An election for governor is underway in West Virginia this year and a young and rich man named John D. Rockefeller IV is running as a Democrat, and as a champion of coal miners and the poor. He wants to save the state from the ravages inflicted on land and people by mining companies and a corrupt and lawless United Mine Workers of America. Union leaders and mining executives loathe him, and a growing multitude of welfare recipients, war resisters, miners, students, environmentalists, and other reformers see him as the Mountain State’s last hope to escape the misery of poverty, exploitation, and hopelessness.

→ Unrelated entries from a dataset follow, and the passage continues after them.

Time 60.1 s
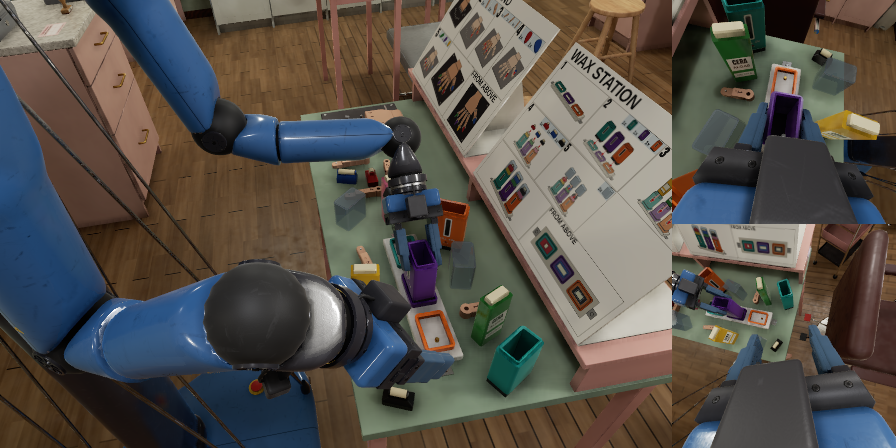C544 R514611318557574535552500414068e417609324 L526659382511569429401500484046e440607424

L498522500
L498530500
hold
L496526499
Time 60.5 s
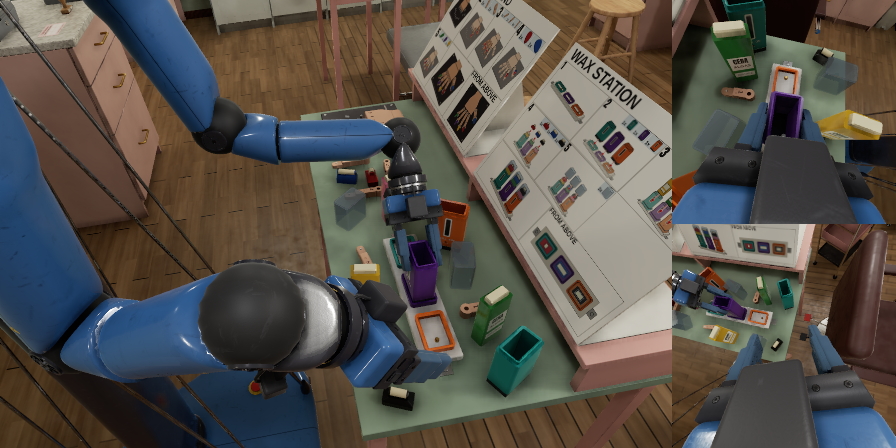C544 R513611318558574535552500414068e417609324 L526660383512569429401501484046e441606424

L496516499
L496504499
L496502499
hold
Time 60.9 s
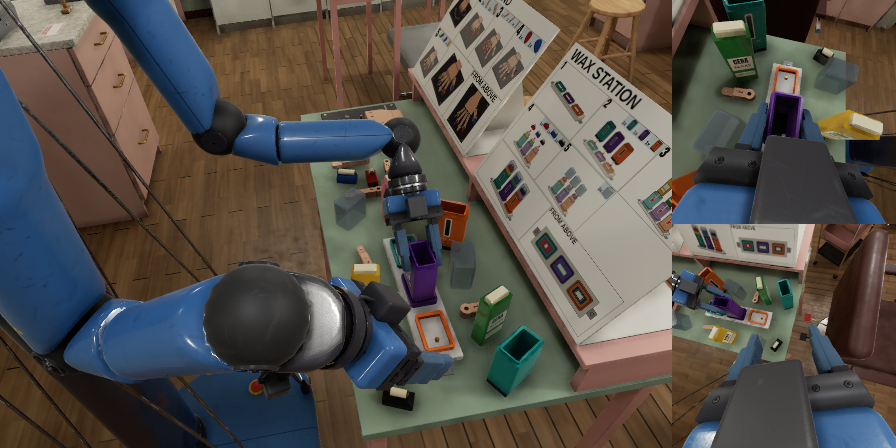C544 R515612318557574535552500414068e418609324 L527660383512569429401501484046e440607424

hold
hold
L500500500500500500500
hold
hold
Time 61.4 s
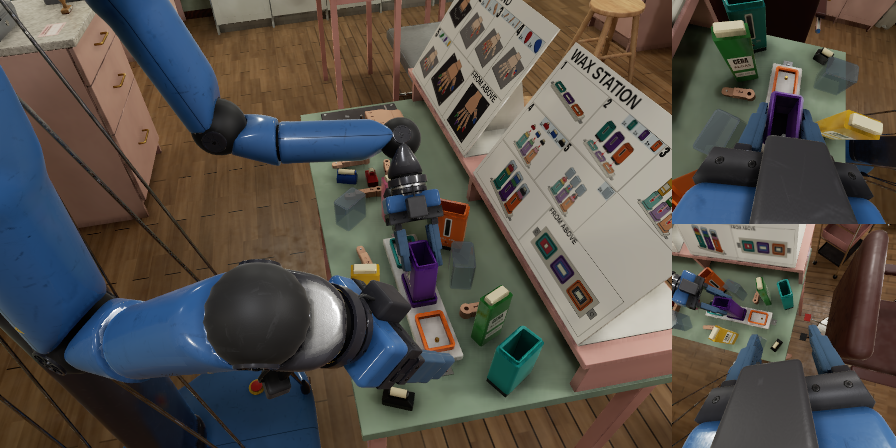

It is a measure of how much things have changed that this heir to the fabulous Rockefeller fortune is the grandson of the principal owner of Colorado Fuel and Iron Corporation, that corporate dinosaur whose minions and allies killed miners and their wives and children in Colorado six decades ago with a cold-bloodedness once reserved for Indians and rebellious slaves.

Yet the forces arrayed against him and the fact that he should have to come down from New York to fight a battle for a dying state illustrates the extent to which the old injustices and cruelties have survived, how very little has in fact been swept away, and the extent to which the rich and the powerful are prisoners of the very world they own and rule.

The Great Coalfield War should be read for a number of important reasons. For one, Americans should know of the grim and brutal lives men have lived—and live—in the remote canyons and valleys of the American hinterland where coal is mined. They need to comprehend the degradation, suffering, and death that accompany the digging of those black carbon lumps that heat our homes in winter, cool them in summer, light them the year around, spawn our plastics and synthetic fibres, and ease our pains in aspirin and a hundred other medicines. They should know that their human price is immense today and has been even greater in earlier years—that coal is a national scandal, a scourge that presidents and congressmen have feared to cope with.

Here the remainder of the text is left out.